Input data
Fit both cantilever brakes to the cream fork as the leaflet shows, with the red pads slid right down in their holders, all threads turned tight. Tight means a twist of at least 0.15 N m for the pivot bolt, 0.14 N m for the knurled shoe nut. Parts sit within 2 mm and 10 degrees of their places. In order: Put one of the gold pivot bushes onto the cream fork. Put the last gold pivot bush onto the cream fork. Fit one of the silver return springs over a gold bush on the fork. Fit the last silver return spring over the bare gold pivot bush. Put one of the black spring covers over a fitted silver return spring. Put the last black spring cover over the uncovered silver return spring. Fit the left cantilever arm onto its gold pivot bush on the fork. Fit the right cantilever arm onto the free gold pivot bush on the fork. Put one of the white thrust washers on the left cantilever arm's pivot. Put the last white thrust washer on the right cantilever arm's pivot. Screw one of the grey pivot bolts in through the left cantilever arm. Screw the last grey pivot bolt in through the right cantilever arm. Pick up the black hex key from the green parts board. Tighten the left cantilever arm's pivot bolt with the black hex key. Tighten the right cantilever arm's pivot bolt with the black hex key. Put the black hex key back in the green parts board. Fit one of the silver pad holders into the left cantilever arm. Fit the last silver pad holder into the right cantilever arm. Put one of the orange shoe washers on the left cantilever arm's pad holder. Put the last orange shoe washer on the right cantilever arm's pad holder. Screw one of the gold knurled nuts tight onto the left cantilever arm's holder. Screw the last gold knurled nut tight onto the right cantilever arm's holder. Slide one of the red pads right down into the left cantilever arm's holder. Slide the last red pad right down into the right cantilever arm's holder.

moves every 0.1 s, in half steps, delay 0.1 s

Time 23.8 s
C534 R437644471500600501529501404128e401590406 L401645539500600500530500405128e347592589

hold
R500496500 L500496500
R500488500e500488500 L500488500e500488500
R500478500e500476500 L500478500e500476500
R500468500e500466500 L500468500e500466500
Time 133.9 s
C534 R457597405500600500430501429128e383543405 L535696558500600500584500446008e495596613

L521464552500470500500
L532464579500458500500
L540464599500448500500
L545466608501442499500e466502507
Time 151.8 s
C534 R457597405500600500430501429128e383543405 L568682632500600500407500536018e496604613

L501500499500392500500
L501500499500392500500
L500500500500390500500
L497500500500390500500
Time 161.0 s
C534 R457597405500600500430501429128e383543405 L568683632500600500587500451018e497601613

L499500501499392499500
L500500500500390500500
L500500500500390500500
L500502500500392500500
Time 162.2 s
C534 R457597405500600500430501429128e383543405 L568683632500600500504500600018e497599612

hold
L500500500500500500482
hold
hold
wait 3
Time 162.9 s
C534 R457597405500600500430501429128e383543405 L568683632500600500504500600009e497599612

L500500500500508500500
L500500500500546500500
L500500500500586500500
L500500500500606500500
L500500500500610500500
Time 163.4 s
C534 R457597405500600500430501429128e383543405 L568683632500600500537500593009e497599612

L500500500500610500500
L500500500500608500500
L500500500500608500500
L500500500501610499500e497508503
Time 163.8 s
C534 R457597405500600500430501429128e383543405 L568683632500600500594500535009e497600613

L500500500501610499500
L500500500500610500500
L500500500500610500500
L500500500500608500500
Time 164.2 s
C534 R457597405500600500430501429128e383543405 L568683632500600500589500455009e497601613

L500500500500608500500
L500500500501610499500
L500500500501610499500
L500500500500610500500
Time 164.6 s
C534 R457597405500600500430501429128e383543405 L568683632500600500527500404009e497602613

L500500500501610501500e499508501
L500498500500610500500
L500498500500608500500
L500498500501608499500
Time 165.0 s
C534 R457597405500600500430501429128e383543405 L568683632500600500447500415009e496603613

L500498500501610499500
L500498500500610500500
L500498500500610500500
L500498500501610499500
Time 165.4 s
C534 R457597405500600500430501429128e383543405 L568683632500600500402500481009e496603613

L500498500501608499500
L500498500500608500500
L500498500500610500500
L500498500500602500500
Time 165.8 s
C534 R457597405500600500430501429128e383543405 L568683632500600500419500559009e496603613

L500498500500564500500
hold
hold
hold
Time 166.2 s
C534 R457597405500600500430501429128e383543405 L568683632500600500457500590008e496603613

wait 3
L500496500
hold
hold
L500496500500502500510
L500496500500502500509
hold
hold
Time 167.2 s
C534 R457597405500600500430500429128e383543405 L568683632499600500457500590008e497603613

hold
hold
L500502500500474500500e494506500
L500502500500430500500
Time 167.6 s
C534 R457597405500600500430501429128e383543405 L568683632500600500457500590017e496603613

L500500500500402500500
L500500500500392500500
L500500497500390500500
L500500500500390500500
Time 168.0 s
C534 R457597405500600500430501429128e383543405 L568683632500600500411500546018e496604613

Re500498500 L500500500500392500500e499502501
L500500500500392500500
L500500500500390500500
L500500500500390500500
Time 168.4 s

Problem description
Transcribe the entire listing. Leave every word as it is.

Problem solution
Fit both cantilever brakes to the cream fork as the leaflet shows, with the red pads slid right down in their holders, all threads turned tight. Tight means a twist of at least 0.15 N m for the pivot bolt, 0.14 N m for the knurled shoe nut. Parts sit within 2 mm and 10 degrees of their places. In order: Put one of the gold pivot bushes onto the cream fork. Put the last gold pivot bush onto the cream fork. Fit one of the silver return springs over a gold bush on the fork. Fit the last silver return spring over the bare gold pivot bush. Put one of the black spring covers over a fitted silver return spring. Put the last black spring cover over the uncovered silver return spring. Fit the left cantilever arm onto its gold pivot bush on the fork. Fit the right cantilever arm onto the free gold pivot bush on the fork. Put one of the white thrust washers on the left cantilever arm's pivot. Put the last white thrust washer on the right cantilever arm's pivot. Screw one of the grey pivot bolts in through the left cantilever arm. Screw the last grey pivot bolt in through the right cantilever arm. Pick up the black hex key from the green parts board. Tighten the left cantilever arm's pivot bolt with the black hex key. Tighten the right cantilever arm's pivot bolt with the black hex key. Put the black hex key back in the green parts board. Fit one of the silver pad holders into the left cantilever arm. Fit the last silver pad holder into the right cantilever arm. Put one of the orange shoe washers on the left cantilever arm's pad holder. Put the last orange shoe washer on the right cantilever arm's pad holder. Screw one of the gold knurled nuts tight onto the left cantilever arm's holder. Screw the last gold knurled nut tight onto the right cantilever arm's holder. Slide one of the red pads right down into the left cantilever arm's holder. Slide the last red pad right down into the right cantilever arm's holder.

moves every 0.1 s, in half steps, delay 0.1 s

Time 23.8 s
C534 R437644471500600501529501404128e401590406 L401645539500600500530500405128e347592589

hold
R500496500 L500496500
R500488500e500488500 L500488500e500488500
R500478500e500476500 L500478500e500476500
R500468500e500466500 L500468500e500466500
Time 133.9 s
C534 R457597405500600500430501429128e383543405 L535696558500600500584500446008e495596613

L521464552500470500500
L532464579500458500500
L540464599500448500500
L545466608501442499500e466502507
Time 151.8 s
C534 R457597405500600500430501429128e383543405 L568682632500600500407500536018e496604613

L501500499500392500500
L501500499500392500500
L500500500500390500500
L497500500500390500500
Time 161.0 s
C534 R457597405500600500430501429128e383543405 L568683632500600500587500451018e497601613

L499500501499392499500
L500500500500390500500
L500500500500390500500
L500502500500392500500
Time 162.2 s
C534 R457597405500600500430501429128e383543405 L568683632500600500504500600018e497599612

hold
L500500500500500500482
hold
hold
wait 3
Time 162.9 s
C534 R457597405500600500430501429128e383543405 L568683632500600500504500600009e497599612

L500500500500508500500
L500500500500546500500
L500500500500586500500
L500500500500606500500
L500500500500610500500
Time 163.4 s
C534 R457597405500600500430501429128e383543405 L568683632500600500537500593009e497599612

L500500500500610500500
L500500500500608500500
L500500500500608500500
L500500500501610499500e497508503
Time 163.8 s
C534 R457597405500600500430501429128e383543405 L568683632500600500594500535009e497600613

L500500500501610499500
L500500500500610500500
L500500500500610500500
L500500500500608500500
Time 164.2 s
C534 R457597405500600500430501429128e383543405 L568683632500600500589500455009e497601613

L500500500500608500500
L500500500501610499500
L500500500501610499500
L500500500500610500500
Time 164.6 s
C534 R457597405500600500430501429128e383543405 L568683632500600500527500404009e497602613

L500500500501610501500e499508501
L500498500500610500500
L500498500500608500500
L500498500501608499500
Time 165.0 s
C534 R457597405500600500430501429128e383543405 L568683632500600500447500415009e496603613

L500498500501610499500
L500498500500610500500
L500498500500610500500
L500498500501610499500
Time 165.4 s
C534 R457597405500600500430501429128e383543405 L568683632500600500402500481009e496603613

L500498500501608499500
L500498500500608500500
L500498500500610500500
L500498500500602500500
Time 165.8 s
C534 R457597405500600500430501429128e383543405 L568683632500600500419500559009e496603613

L500498500500564500500
hold
hold
hold
Time 166.2 s
C534 R457597405500600500430501429128e383543405 L568683632500600500457500590008e496603613

wait 3
L500496500
hold
hold
L500496500500502500510
L500496500500502500509
hold
hold
Time 167.2 s
C534 R457597405500600500430500429128e383543405 L568683632499600500457500590008e497603613

hold
hold
L500502500500474500500e494506500
L500502500500430500500
Time 167.6 s
C534 R457597405500600500430501429128e383543405 L568683632500600500457500590017e496603613

L500500500500402500500
L500500500500392500500
L500500497500390500500
L500500500500390500500
Time 168.0 s
C534 R457597405500600500430501429128e383543405 L568683632500600500411500546018e496604613

Re500498500 L500500500500392500500e499502501
L500500500500392500500
L500500500500390500500
L500500500500390500500
Time 168.4 s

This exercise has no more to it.